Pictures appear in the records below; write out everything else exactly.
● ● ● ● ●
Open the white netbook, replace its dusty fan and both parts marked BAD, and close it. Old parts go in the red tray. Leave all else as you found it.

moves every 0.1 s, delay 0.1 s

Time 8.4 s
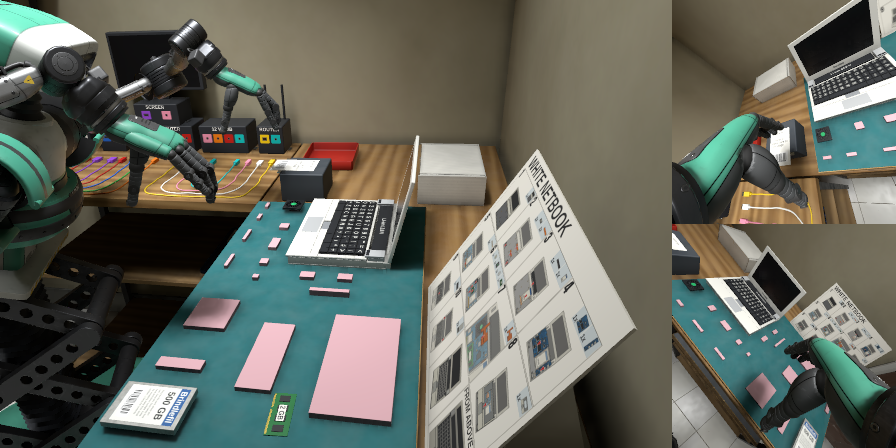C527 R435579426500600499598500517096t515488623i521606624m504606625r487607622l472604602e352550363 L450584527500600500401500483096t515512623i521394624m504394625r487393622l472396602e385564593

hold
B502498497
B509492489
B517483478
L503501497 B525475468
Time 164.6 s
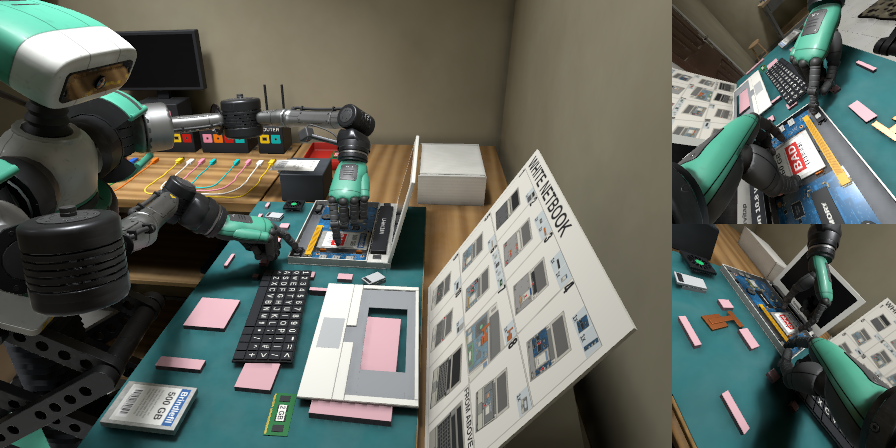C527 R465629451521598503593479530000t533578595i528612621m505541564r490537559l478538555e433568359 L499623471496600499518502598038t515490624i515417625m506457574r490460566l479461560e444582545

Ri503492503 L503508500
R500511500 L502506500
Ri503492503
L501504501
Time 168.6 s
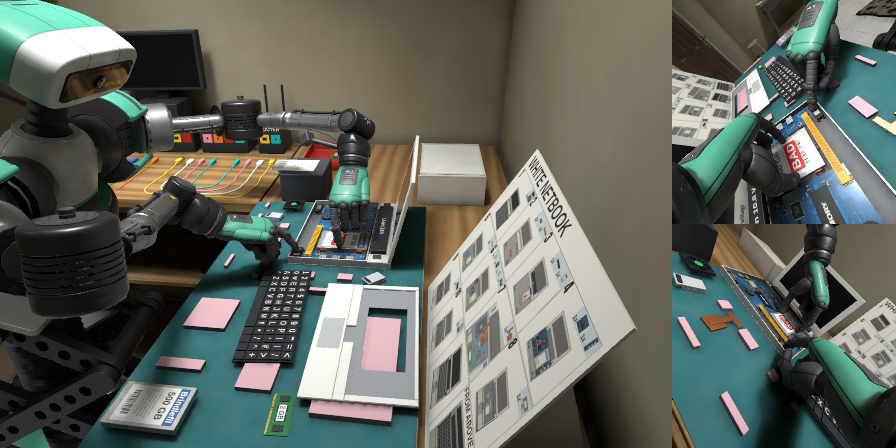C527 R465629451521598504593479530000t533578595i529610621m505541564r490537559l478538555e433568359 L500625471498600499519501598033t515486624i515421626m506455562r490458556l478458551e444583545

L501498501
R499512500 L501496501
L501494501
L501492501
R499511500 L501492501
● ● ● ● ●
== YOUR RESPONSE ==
Open the white netbook, replace its dusty fan and both parts marked BAD, and close it. Old parts go in the red tray. Leave all else as you found it.

moves every 0.1 s, delay 0.1 s

Time 8.4 s
C527 R435579426500600499598500517096t515488623i521606624m504606625r487607622l472604602e352550363 L450584527500600500401500483096t515512623i521394624m504394625r487393622l472396602e385564593

hold
B502498497
B509492489
B517483478
L503501497 B525475468
Time 164.6 s
C527 R465629451521598503593479530000t533578595i528612621m505541564r490537559l478538555e433568359 L499623471496600499518502598038t515490624i515417625m506457574r490460566l479461560e444582545

Ri503492503 L503508500
R500511500 L502506500
Ri503492503
L501504501
Time 168.6 s
C527 R465629451521598504593479530000t533578595i529610621m505541564r490537559l478538555e433568359 L500625471498600499519501598033t515486624i515421626m506455562r490458556l478458551e444583545

L501498501
R499512500 L501496501
L501494501
L501492501
R499511500 L501492501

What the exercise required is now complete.